ANSWERS TO YOUR QUESTIONS ABOUT CATARACTS:

Why do cataracts form?

Scientists do not know the exact cause of cataract formation. However, they do know that a chemical change takes place within the natural lens of the eye causing it to become clouded. This clouding progresses with age and if left untreated, can cause servere visual impairment.

Who gets cataracts?

90% of cataracts are due to the normal aging process affecting people over the age of 50. Not all cataracts, however, are due to age. Lens opacities can be present at birth, while others develop by another cause. Some factors that have been found to contribute to the formation of cataracts are: Age, Genetics, Injury, Nutritional deficiencies, Ultra-violet, (UV) radiation, Chemotherapy, Steroid Therapy, Diabeties, or Renal Failure.

What are some symptoms of cataracts?

  • Blurred, fuzzy or hazy vision
  • Seeing as though looking through a cobweb, or having a film over the eye
  • Frequent changing of glasses prescriptions, or seeing better without glasses
  • Rings or halos around lights
  • Severe decrease in vision with glare or bright lights in the eye

Misconceptions about cataracts:

"Blindness": Early cataracts may impair sight, but fortunately the "blindness" is only temporary. After the lens is removed and replaced with a new lens, sight is restored. See Cataract Surgery for a more detailed explanation.

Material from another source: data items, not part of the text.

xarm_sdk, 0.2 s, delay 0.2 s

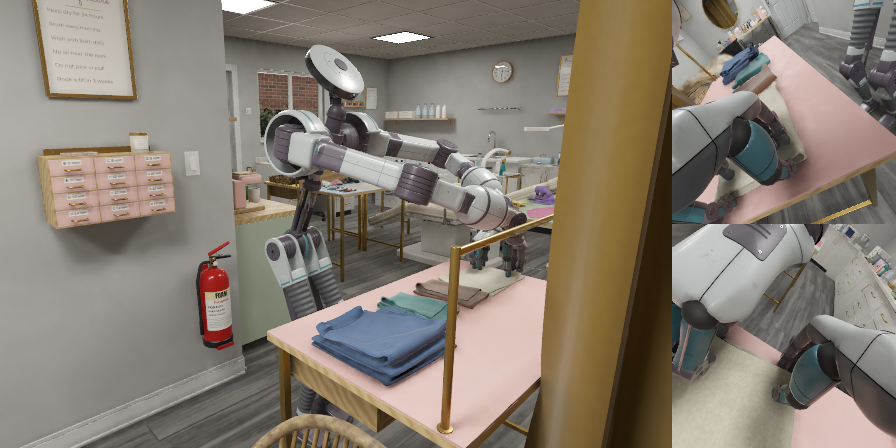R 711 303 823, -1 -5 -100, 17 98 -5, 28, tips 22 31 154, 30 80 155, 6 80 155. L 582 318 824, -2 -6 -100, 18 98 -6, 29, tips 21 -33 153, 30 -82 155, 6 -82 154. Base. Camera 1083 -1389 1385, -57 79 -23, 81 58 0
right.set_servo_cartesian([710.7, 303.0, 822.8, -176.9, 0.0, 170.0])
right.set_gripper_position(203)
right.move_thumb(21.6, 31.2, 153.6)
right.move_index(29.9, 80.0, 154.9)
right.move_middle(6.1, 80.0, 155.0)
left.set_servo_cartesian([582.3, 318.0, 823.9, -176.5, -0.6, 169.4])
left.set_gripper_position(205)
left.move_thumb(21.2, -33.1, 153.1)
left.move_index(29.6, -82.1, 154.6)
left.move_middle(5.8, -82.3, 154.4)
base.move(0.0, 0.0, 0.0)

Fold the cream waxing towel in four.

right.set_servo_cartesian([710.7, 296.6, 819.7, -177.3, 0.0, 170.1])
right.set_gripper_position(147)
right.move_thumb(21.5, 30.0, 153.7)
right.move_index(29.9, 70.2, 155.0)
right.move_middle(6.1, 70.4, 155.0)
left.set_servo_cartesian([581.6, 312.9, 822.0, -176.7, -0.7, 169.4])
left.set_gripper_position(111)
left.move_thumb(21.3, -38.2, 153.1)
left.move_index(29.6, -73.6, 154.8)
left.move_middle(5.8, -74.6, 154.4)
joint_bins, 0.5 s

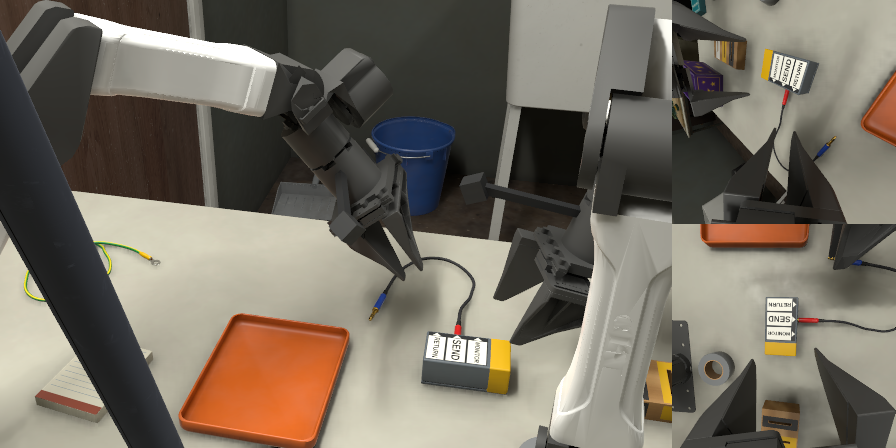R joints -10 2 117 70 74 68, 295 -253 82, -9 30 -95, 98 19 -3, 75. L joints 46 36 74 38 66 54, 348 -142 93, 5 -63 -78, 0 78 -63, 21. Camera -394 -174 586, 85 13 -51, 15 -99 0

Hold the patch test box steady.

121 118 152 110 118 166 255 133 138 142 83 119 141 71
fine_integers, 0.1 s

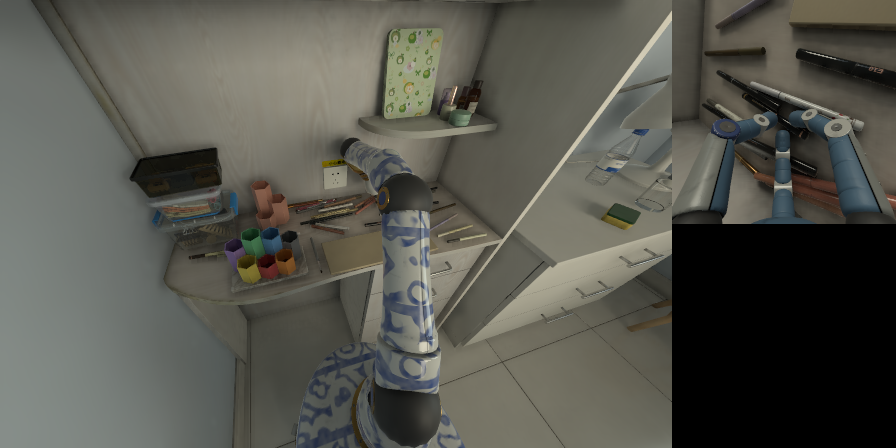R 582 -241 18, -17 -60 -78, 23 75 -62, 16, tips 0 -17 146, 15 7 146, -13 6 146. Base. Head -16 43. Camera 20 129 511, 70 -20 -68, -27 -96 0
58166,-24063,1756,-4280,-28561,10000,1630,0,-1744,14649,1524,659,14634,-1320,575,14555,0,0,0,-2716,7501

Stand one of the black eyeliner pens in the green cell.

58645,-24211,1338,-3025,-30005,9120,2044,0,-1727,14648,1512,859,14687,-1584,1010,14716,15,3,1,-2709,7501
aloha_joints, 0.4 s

"Skin growing over the eye": Cataracts are often confused with pterygium, which is a connective tissue growing over the cornea.

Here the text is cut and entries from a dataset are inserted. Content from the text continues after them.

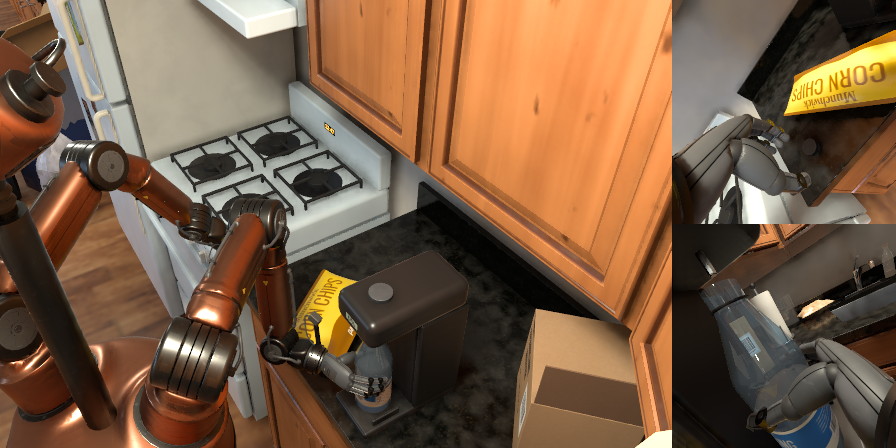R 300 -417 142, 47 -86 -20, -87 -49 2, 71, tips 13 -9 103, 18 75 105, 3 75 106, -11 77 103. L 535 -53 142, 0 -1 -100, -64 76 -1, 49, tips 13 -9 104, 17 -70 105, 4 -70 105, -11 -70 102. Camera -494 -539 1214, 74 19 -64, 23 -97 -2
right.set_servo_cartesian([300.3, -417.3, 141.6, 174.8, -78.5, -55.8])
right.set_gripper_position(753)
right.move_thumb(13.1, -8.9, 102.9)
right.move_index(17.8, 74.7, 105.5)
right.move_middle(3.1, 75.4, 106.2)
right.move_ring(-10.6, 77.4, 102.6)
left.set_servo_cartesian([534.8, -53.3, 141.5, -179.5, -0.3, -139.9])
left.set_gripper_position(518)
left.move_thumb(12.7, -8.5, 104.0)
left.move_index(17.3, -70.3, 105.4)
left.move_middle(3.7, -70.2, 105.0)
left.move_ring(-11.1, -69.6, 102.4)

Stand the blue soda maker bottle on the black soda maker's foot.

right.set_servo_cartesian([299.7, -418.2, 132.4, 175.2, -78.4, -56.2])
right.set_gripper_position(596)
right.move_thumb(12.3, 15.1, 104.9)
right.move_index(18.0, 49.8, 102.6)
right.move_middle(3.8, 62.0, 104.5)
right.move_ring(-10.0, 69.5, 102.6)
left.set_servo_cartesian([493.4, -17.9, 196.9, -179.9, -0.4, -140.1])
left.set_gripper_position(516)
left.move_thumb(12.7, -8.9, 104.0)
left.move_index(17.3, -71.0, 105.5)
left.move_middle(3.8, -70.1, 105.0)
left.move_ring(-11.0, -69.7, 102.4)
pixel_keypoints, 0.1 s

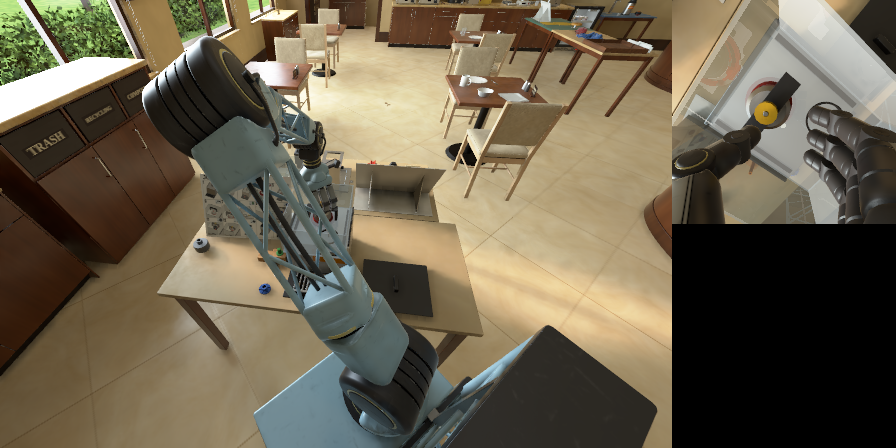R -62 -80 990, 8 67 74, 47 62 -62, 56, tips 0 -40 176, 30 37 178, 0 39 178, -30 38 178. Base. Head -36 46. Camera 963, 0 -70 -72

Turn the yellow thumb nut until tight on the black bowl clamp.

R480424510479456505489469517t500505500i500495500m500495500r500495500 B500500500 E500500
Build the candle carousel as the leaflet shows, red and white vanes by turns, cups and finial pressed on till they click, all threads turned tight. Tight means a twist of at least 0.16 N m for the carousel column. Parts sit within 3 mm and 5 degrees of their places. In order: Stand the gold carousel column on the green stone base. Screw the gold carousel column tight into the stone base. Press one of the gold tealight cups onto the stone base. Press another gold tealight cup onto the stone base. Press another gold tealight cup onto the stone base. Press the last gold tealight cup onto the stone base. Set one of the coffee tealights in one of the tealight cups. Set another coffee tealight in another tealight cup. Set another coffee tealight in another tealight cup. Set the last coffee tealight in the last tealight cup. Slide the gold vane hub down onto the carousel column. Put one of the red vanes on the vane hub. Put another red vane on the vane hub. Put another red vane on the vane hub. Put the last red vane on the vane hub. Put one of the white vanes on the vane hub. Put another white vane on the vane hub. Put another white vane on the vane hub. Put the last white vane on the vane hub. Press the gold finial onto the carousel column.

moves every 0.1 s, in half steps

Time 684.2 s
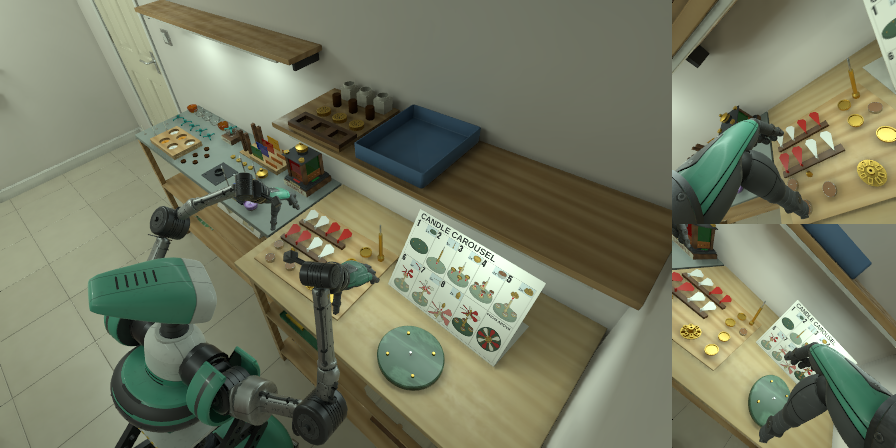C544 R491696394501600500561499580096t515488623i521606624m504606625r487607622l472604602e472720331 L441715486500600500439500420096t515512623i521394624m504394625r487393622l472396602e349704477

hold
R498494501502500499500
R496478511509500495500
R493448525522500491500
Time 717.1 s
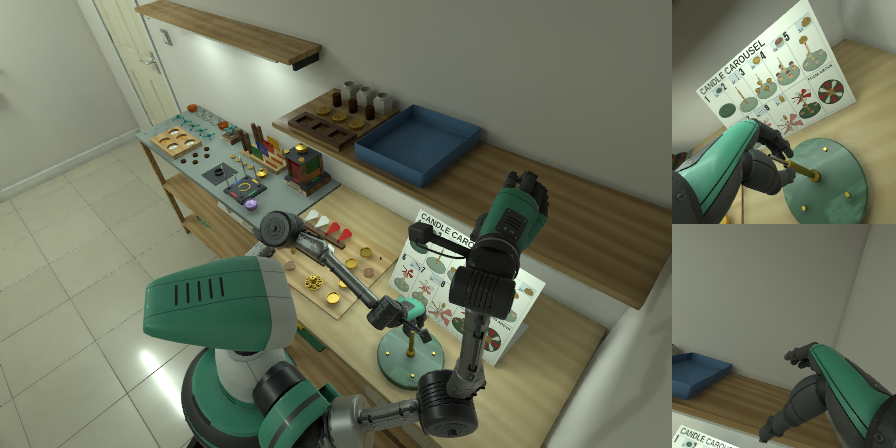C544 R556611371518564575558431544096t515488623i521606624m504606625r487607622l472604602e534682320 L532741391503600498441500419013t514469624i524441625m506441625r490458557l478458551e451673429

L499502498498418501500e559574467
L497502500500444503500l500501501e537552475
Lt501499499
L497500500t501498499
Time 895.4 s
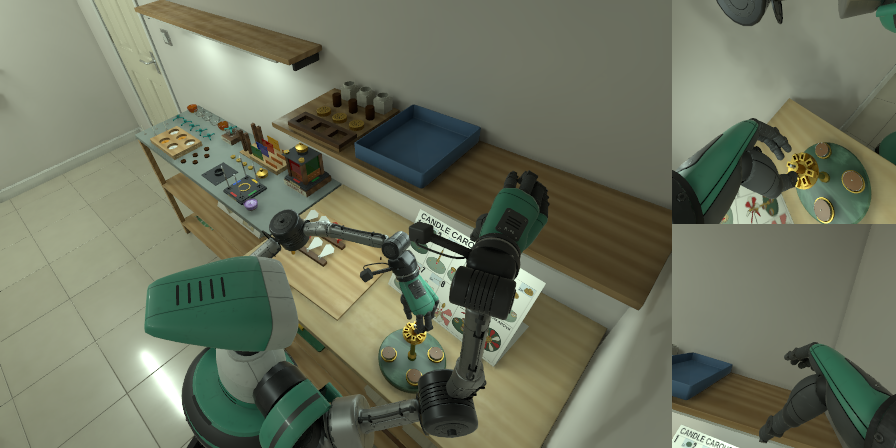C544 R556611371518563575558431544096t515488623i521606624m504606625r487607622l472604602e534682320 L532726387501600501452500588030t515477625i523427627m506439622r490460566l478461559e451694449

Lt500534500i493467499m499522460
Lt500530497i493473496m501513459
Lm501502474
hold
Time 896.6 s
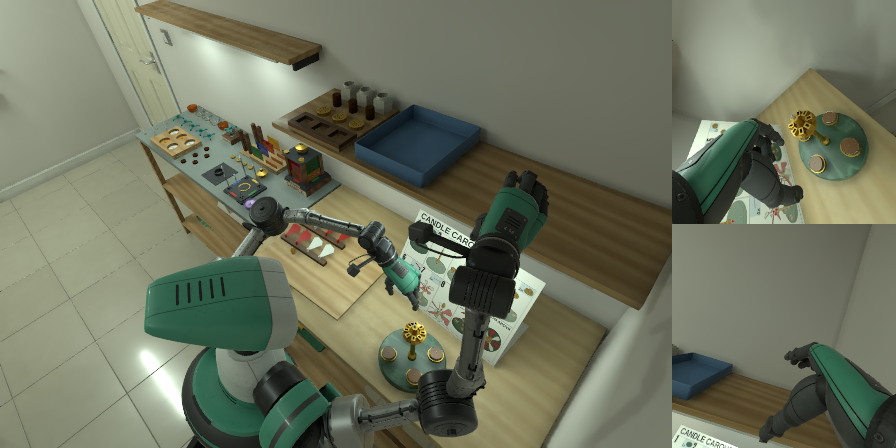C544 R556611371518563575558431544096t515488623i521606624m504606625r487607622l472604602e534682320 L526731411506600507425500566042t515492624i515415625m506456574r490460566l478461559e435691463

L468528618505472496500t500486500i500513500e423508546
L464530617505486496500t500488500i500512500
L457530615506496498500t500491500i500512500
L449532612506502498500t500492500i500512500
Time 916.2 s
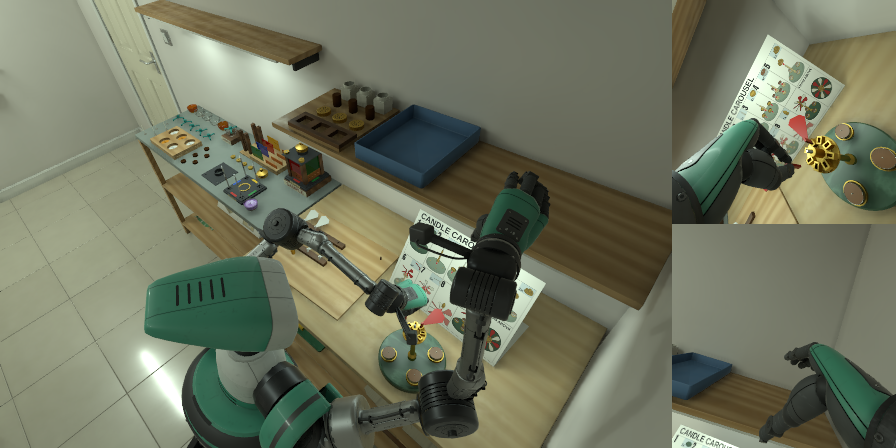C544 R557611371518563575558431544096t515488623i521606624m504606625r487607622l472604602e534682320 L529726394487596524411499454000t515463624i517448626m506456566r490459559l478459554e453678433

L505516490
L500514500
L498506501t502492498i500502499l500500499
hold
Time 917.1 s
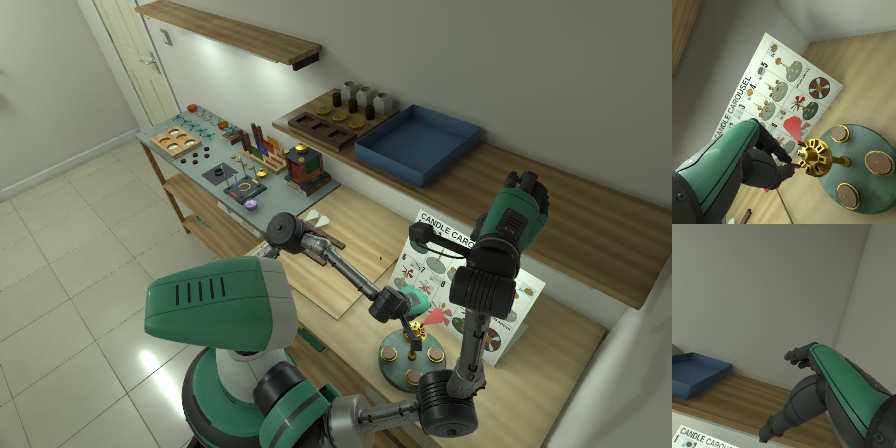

"Spreading of Cataracts": An individual usually does have cataracts in both eyes, but this is not due to a spreading from one eye to the other, as in an infectious process.

TESTS TO EVALUATE A CATARACT:

Visual Acuity: When the vision cannot be corrected to better than 20/50, surgery is recommended.

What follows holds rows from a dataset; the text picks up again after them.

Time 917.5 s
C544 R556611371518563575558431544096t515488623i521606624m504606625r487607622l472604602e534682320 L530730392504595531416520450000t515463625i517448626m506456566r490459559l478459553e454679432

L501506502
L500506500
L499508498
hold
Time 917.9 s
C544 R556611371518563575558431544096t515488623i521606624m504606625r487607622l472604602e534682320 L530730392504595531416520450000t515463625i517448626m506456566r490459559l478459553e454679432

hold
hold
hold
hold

Biomicroscopy: This examination enables the doctor to look at the cataract's shape and density in order to evaluate the degree of expected vision loss.

Extended Ophthalmoscopy: Dilating drops are placed in the eye so to allow the doctor a direct view of the back of the eye. This is important to assess the blood circulation and any abnormalities that may contraindicate surgery. See ophthalmoscopy for more detailed information.

Visual Fields: The visual field test measures the neurological sensitivity of the retinal nerves in the back of the eyes.

A-Scan: The A-Scan is a device to measure the length of the eye by ultrasonography. The A-Scan's computer is then able to calculate what the best IOL (intraocular lens) power should be to achieve the best possible vision after surgery.